Example of .bumpversion.cfg file:

[bumpversion]
# same version as in your setup.cfg
current_version = 0.5.0

[bumpversion:file:setup.cfg]
# any additional config here
# see: https://github.com/peritus/bumpversion#file-specific-configuration

semantic-release integration

If you activate the semantic-release-info job from the semantic-release template, the py-release job will rely on the generated next version info. Thus, a release will be performed only if a next semantic release is present.

You should disable the semantic-release job (as it's the py-release job that will perform the release and so we only need the semantic-release-info job) by setting SEMREL_RELEASE_DISABLED to true.

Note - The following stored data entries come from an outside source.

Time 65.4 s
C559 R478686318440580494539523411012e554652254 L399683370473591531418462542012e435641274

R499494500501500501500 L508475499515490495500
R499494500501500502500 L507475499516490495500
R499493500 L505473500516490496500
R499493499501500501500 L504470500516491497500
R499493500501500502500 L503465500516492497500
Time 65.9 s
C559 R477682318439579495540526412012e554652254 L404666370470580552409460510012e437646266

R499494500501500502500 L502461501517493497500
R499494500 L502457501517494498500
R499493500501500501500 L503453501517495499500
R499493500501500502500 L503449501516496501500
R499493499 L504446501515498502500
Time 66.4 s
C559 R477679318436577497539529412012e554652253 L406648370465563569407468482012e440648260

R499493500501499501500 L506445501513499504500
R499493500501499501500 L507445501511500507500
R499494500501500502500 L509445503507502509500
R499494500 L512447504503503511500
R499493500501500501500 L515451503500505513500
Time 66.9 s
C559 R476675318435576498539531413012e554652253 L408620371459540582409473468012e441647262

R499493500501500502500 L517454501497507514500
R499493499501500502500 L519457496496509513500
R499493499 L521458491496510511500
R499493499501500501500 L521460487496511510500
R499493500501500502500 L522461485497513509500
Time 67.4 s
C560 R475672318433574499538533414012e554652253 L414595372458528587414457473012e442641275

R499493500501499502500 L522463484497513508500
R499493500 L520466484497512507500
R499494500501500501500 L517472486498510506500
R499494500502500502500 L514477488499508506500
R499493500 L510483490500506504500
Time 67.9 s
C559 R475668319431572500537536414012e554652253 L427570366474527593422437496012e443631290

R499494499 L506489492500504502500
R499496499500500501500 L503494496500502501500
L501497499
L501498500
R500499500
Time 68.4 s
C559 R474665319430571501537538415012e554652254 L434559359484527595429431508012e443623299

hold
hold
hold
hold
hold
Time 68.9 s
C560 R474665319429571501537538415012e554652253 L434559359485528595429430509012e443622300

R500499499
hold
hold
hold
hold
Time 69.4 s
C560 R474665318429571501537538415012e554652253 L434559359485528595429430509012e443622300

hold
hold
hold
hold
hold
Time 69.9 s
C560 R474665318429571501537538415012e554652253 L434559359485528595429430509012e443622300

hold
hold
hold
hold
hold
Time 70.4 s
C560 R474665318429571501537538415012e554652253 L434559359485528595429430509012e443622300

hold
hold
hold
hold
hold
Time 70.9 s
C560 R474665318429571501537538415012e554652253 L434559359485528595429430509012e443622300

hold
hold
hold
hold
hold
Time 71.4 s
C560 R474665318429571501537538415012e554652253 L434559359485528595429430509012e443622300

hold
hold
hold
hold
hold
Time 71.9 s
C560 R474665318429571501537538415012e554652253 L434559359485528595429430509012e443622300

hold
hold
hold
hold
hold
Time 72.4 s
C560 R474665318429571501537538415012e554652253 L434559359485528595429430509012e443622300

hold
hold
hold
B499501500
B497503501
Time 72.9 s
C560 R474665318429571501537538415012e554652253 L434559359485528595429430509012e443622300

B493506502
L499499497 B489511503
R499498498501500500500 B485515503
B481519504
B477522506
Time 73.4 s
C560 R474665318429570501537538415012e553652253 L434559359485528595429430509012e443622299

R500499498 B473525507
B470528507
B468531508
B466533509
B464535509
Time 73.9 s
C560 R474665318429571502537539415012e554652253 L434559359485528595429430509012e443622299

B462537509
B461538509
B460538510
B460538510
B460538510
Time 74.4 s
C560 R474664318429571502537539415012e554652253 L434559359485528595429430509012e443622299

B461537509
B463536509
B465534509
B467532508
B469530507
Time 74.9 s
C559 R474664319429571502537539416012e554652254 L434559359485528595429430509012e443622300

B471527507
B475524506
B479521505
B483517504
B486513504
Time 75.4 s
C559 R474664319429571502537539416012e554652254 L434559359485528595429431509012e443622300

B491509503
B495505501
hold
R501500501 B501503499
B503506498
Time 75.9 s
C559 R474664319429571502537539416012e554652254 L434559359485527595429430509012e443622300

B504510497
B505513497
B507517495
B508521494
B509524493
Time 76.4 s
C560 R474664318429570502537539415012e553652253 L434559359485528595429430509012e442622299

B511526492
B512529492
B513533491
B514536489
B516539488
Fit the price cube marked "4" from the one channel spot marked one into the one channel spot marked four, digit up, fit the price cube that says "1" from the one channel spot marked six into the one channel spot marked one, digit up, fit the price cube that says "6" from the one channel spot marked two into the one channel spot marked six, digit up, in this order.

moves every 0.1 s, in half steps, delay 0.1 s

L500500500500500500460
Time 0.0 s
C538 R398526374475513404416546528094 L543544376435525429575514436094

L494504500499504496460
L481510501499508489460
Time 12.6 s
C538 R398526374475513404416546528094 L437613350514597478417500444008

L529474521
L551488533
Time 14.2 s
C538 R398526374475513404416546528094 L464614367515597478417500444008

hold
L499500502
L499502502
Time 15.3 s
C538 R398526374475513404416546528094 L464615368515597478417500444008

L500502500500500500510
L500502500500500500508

Finally, the semantic-release integration can be disabled with the PYTHON_SEMREL_RELEASE_DISABLED variable.

Git authentication

A Python release involves some Git push operations.

You can either use a SSH key or user/password credentials.

Using a SSH key

We recommend you to use a project deploy key with write access to your project.

The key should not have a passphrase (see how to generate a new SSH key pair).

Specify 🔒 $GIT_PRIVATE_KEY as secret project variable with the private part of the deploy key.

-----BEGIN 0PENSSH PRIVATE KEY-----
blablabla
-----END OPENSSH PRIVATE KEY-----

The template handles both classic variable and file variable.

Using user/password credentials

Simply specify 🔒 $GIT_USERNAME and 🔒 $GIT_PASSWORD as secret project variables.

Note that the password should be an access token (preferably a project or group access token) with write_repository scope and Maintainer role.

Pip repositories

When depending on Python packages published in GitLab's packages registry, it could be useful to configure a group level Package. But such repository will require an authenticated access.

To do so, simply set the PIP_INDEX_URL and use the CI job token.

variables:
  PIP_INDEX_URL: "${CI_SERVER_PROTOCOL}://gitlab-ci-token:${CI_JOB_TOKEN}@${CI_SERVER_HOST}:${CI_SERVER_PORT}/api/v4/groups/<group-id>/-/packages/pypi/simple"

In a corporate environment, you can be faced to two repositories: the corporate proxy-cache and the project repository.

Simply use both PIP_INDEX_URL and PIP_EXTRA_INDEX_URL.